From 5e43fd2dfcd0aaa3ac39eb7b19e4eecfd5be8506 Mon Sep 17 00:00:00 2001
From: Juuso Korhonen <40278371+juuso-oskari@users.noreply.github.com>
Date: Mon, 17 Nov 2025 08:27:19 +0000
Subject: [PATCH] refactor to clearer BLOCK Q logic

---
 .../example_unified_attention.cpp             | 19 ++++++++----------
 .../unified_attention_impl.hpp                | 20 +++++++++++--------
 .../kernel/unified_attention_kernel.hpp       |  9 ++-------
 3 files changed, 22 insertions(+), 26 deletions(-)
diff --git a/example/ck_tile/01_unified_attention/example_unified_attention.cpp b/example/ck_tile/01_unified_attention/example_unified_attention.cpp
index b8c65d7c0a..d34d8d9593 100644
--- a/example/ck_tile/01_unified_attention/example_unified_attention.cpp
+++ b/example/ck_tile/01_unified_attention/example_unified_attention.cpp
@@ -30,11 +30,11 @@ auto parse_cmd_args(int argc, char* argv[]) -> std::pair<bool, ck_tile::ArgParse
     ck_tile::ArgParser arg_parser;
     arg_parser.insert("prec", "fp16", "data type. fp16/bf16")

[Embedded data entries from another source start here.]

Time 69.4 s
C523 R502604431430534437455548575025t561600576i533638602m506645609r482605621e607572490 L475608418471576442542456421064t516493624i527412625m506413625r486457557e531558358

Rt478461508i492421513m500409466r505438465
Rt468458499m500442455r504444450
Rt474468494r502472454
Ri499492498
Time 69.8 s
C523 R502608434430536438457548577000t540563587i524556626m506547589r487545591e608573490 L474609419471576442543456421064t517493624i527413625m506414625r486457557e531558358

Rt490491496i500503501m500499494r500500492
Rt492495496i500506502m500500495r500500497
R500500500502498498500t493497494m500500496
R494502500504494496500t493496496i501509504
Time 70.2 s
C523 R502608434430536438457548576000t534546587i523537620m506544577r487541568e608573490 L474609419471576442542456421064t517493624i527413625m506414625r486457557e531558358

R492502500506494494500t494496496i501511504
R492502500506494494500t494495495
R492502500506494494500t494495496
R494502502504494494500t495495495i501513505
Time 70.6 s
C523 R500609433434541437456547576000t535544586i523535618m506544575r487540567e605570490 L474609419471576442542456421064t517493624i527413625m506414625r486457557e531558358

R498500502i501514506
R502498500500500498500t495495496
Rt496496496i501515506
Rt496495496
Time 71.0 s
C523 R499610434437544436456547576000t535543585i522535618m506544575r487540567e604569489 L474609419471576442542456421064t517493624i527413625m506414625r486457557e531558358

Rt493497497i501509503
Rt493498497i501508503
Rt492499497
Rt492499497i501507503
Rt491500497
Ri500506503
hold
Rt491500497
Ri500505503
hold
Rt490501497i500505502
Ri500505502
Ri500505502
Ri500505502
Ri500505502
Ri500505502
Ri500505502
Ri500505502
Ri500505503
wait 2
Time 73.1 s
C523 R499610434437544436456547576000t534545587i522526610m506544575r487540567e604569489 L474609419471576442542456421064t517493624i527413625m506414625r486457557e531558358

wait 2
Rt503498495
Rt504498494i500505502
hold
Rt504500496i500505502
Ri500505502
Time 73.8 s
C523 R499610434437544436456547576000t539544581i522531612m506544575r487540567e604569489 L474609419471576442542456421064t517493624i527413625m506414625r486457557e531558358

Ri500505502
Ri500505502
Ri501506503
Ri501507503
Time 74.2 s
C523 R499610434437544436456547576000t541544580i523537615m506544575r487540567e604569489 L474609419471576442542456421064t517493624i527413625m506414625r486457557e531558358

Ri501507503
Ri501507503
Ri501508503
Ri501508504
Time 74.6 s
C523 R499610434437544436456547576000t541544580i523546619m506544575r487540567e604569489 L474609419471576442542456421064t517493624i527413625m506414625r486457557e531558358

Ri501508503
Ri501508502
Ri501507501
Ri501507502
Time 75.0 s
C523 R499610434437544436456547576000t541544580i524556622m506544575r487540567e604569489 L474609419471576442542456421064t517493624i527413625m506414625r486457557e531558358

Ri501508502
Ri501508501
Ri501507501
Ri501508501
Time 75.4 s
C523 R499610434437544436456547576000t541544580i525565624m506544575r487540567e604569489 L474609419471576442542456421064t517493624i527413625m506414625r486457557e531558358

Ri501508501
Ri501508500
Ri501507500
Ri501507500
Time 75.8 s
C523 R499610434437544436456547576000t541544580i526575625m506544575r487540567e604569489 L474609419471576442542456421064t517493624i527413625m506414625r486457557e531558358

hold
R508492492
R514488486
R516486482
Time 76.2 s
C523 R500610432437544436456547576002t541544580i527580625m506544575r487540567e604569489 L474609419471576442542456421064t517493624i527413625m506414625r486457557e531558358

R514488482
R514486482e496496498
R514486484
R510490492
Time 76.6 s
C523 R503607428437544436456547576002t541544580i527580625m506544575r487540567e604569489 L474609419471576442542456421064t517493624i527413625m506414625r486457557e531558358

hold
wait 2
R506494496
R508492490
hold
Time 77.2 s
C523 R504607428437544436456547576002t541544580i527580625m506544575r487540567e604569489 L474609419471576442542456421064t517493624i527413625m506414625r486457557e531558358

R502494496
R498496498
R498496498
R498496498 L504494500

         .insert("b", "3", "batch size")
-        .insert("h", "32", "num of head, for q")
-        .insert("h_k",
-                "-1",
-                "num of head, for k/v, -1 means equal to h\n"
-                "if not equal to h, then this is GQA/MQA case")
+        .insert("h", "8", "num head for k/v. num head for q is 4 times this")
+        // .insert("h_k",
+        //         "-1",
+        //         "num of head, for k/v, -1 means equal to h\n"
+        //         "if not equal to h, then this is GQA/MQA case")
         .insert("s", "1024", "max_seqlen_q")
         .insert("nb", "1024", "num_blks")
         .insert("bs", "128", "BLOCK_SIZE for kv")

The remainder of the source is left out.